Communicator process would be responsible to receive UDP/IP messages from the server and send commands to it. It would transform the data provided by server into meaningful information and then send it to preceptor process. Communicator process may spawn two other processes and supervise them: one to process receive data and other to send data to server in required format.
Perceptor process would carry on further computations on processed data received by Communicator process. It would extract more information from this data such as doing localization, identifying the position of ball and position of teammates etc. It will also spawn child processes to do these tasks e.g. a separate process for localization.
Thinker process would communicate to Perceptor process and would make strategies and plan based on information received from Perceptor. With this, Thinker process will maintain its state and form rules and exhibit behaviors. Finally, it would talk to Effector process to give it commands as part of action plan to be executed.
Effector process would be responsible to obtain actions from Thinker and calculate the exact angles for joints and sends them to communicator process. Communicator process would then send the data to server. Effector process may spawn child processes for several calculations i.e. to calculate different types of walk or dribble.Messenger process would be responsible to communicate to other fellow agents. It would encode and decode the messages during the match. This way the agents would be able to collaborate with each other. This process would work individually and would only be executed when there is a message to send or process.


Conclusion
Author has discussed the detailed literature survey done on use of Erlang, an actor based programming language, in robot agent applications. Furthermore, author has offered a methodology to make concurrent Robocup Soccer Agent application. The devised methodology can be used to create agents which are concurrent and fault-tolerant.
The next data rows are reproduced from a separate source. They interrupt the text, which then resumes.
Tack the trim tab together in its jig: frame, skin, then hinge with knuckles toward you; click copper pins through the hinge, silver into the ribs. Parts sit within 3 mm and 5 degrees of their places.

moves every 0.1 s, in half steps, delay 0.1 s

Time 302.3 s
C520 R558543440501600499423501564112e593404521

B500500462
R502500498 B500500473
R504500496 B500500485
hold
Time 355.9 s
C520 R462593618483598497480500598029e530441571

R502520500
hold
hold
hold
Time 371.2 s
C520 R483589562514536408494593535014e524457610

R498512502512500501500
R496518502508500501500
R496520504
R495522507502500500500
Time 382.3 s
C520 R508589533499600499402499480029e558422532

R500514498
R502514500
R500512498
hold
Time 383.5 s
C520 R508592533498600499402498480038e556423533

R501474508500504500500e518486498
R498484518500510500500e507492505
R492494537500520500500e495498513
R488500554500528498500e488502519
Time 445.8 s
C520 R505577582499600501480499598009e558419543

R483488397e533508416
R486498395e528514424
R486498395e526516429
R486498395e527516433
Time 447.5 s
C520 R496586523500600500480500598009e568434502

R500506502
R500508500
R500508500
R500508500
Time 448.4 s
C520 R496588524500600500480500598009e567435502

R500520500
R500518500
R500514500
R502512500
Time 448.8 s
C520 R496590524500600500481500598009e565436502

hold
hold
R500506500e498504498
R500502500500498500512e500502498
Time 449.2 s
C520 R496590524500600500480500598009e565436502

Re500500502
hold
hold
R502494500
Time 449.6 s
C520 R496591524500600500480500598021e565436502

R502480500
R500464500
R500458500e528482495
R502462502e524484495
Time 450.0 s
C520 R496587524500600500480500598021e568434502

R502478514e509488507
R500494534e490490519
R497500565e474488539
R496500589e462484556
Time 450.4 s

From literature study, it is prominent that Erlang can give best results when used in multi-agent system.


References
Earle, Clara Benac, Lars-Åke Fredlund, José Antonio Iglesias, and Agapito Ledezma. "Verifying robocup teams." In International Workshop on Model Checking and Artificial Intelligence, pp. 34-48. Springer Berlin Heidelberg, 2008.


Grüner, Sten, and Thomas Lorentsen. "Teaching Erlang using robotics and player/stage." In Proceedings of the 8th ACM SIGPLAN workshop on ERLANG, pp. 33-40. ACM, 2009.


Karmani, Rajesh K., Amin Shali, and Gul Agha. "Actor frameworks for the JVM platform: a comparative analysis." In Proceedings of the 7th International Conference on Principles and Practice of Programming in Java, pp. 11-20. ACM, 2009.


Santoro, Corrado. "An erlang framework for autonomous mobile robots." In Proceedings of the 2007 SIGPLAN workshop on ERLANG Workshop, pp. 85-92. ACM, 2007.


Di Stefano, Antonella, and Corrado Santoro. "eXAT: an Experimental Tool for Programming Multi-Agent Systems in Erlang." In WOA, vol. 12, pp. 1-127. 2003.


Di Stefano, Antonella, and Corrado Santoro. "Using the Erlang language for multi-agent systems implementation." In IEEE/WIC/ACM International Conference on Intelligent Agent Technology, pp. 679-685. IEEE, 2005.


Szomiński, Szymon, Konrad Gądek, Michal Konarski, Bogna Błaszczyk, Piotr Anielski, and Wojciech Turek. "Development of a cyber-physical system for mobile robot control using erlang." In Computer Science and Information Systems (FedCSIS), 2013 Federated Conference on, pp. 1441-1448. IEEE, 2013.


Varela, Carlos, Carlos Abalde, Laura Castro, and José Gulias. "On modelling agent systems with Erlang." In Proceedings of the 2004 ACM SIGPLAN workshop on Erlang, pp. 65-70. ACM, 2004.


Note: The research is still going on and I am writing erlang code for Robocup Soccer Agent. I would include results in my next research paper which I will self-publish here. Soon, I would also make the code open source.